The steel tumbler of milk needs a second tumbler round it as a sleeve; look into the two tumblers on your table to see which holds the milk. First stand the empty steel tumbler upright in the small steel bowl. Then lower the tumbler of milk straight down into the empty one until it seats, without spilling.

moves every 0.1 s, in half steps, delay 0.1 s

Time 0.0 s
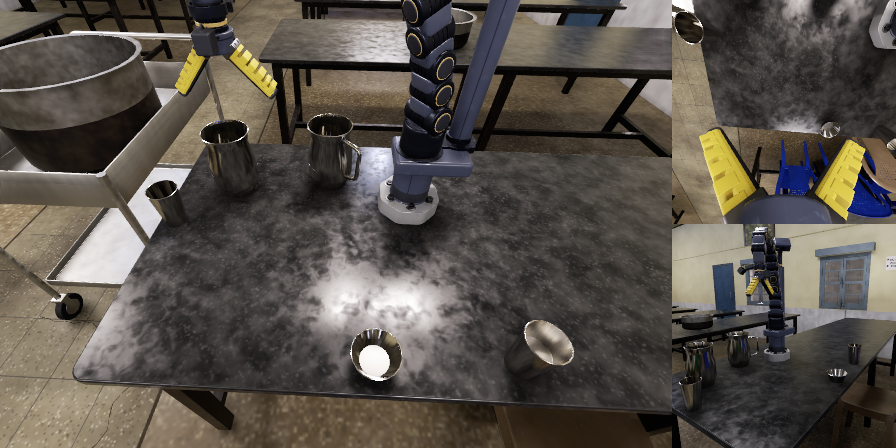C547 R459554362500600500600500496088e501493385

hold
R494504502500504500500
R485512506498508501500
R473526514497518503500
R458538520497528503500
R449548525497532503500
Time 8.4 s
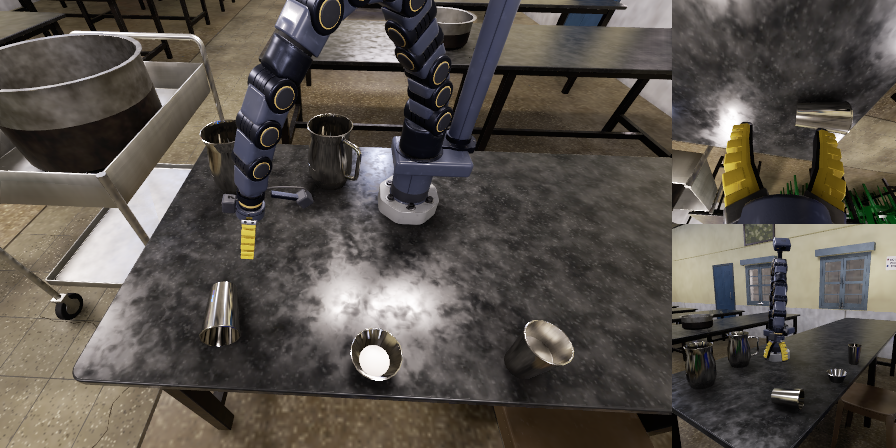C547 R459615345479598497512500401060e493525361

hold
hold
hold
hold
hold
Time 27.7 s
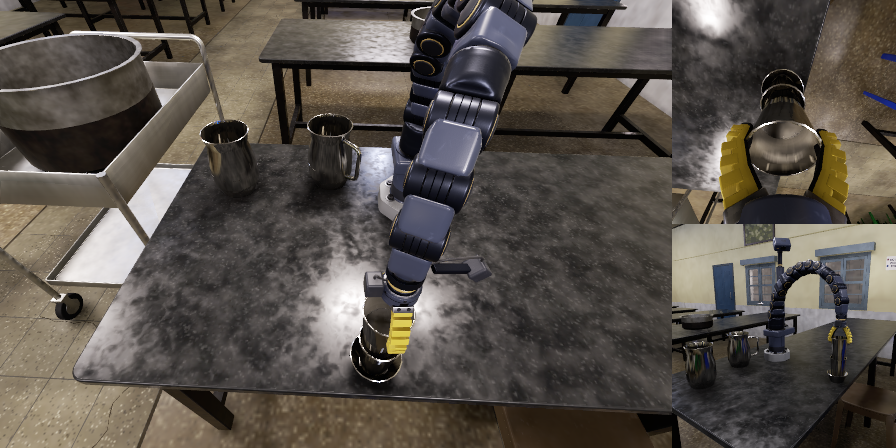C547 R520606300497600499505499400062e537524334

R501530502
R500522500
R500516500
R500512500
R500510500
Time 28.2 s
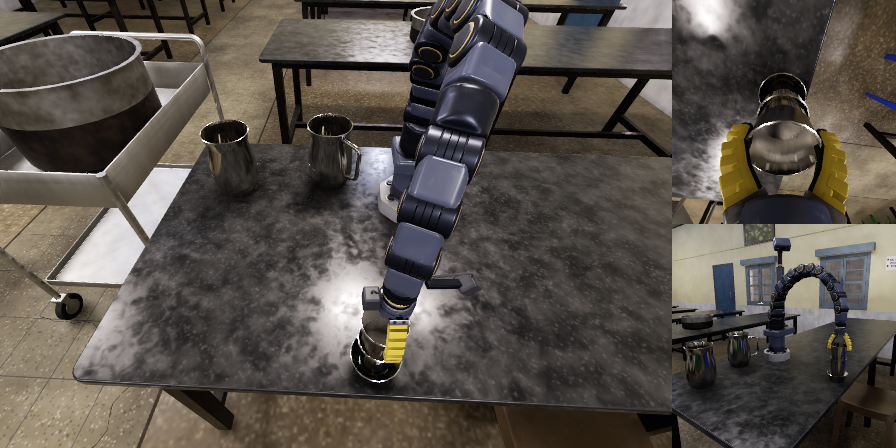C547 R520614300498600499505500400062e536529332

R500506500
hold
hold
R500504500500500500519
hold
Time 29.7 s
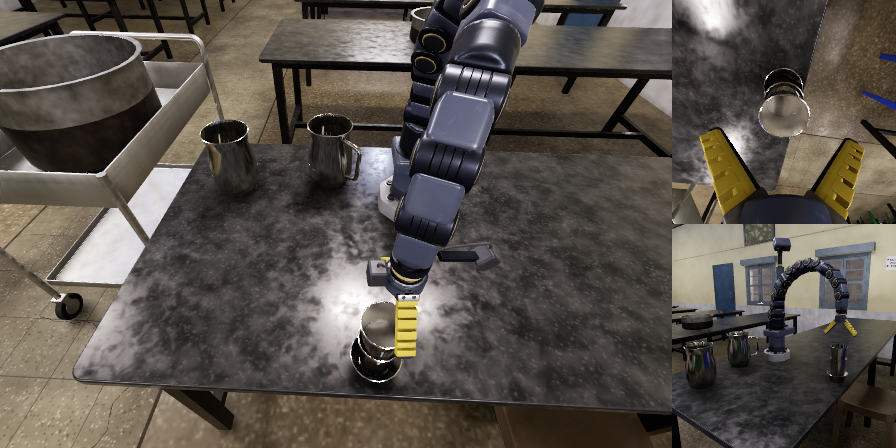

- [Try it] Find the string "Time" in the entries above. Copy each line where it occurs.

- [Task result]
Time 0.0 s
Time 8.4 s
Time 27.7 s
Time 28.2 s
Time 29.7 s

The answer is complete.